The Lipa camp or the story of an announced disaster. For thirteen days, 900 people have braved the rain, wind, snow and mercury below 0 ° C in the mountains of the canton of Una Sana in the north-west of Bosnia and Herzegovina, near the border with Croatia. On December 23, the indigent Lipa camp was completely destroyed by an arson shortly after the International Organization for Migration (IOM), in charge of its management, was forced to leave the site.
“Our withdrawal was planned”, says Peter Van der Auweraert, the IOM official based in the nearby town of Bihac. Lipa camp was hastily established last April, amid the pandemic, to house migrants taking the Balkan route.
He had remained, since, without running water, neither electricity, nor heating. “The pressure on the authorities since the spring to equip this camp for the harsh winters has been in vain. The European Union announced in September that it would stop funding the operation of the camp under these conditions. Which was done on November 30. One of the tents then collapsed under the weight of the snow, fortunately without causing any injuries ”, explique Peter Van der Auweraert.
“It’s a nightmarish scenario”
IOM therefore packed up, after having distributed sleeping bags and warm clothes, with the idea that the 1,400 migrants then present in the camp would be safer in the various squats of Bihac, located 25 kilometers from Lipa, in expecting better. What 500 of them managed to do. The other 900, blocked by police roadblocks, were returned to Lipa. Half of them were to be greeted by the center of Bradina 250 kilometers further south. But faced with the opposition of a few dozen residents, they were again sent back to Lipa.

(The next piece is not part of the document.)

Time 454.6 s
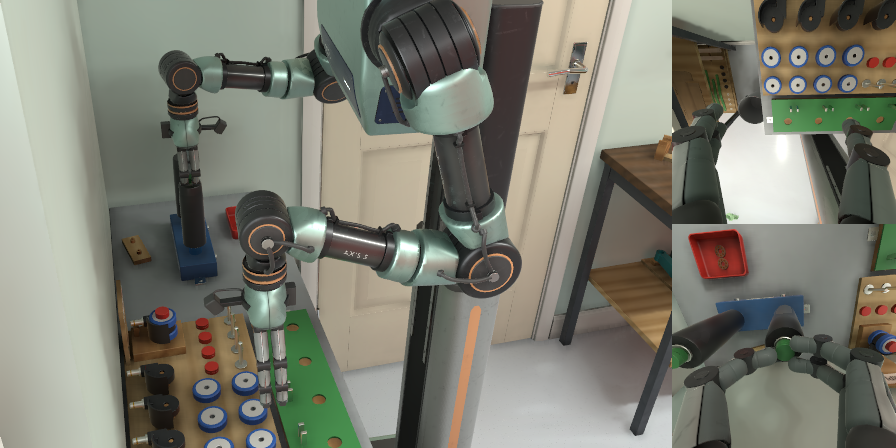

“It’s a nightmarish scenario”, worries Peter Van der Auweraert, who hardly hides his pessimism. Because operational accommodation centers exist, namely the Bradina camp, and that of Bira, in Bihac, which has 1,500 to 2,000 places but which the city authorities closed before the local elections last October. .
Both could accommodate the 900 migrants from Lipa, the thousand others scattered in the squats of Bihac, and several hundred in the streets elsewhere in the country. “We have the money, the assistance, the centers available, but we come up against dissensions between the local, regional and federal political authorities”, he laments.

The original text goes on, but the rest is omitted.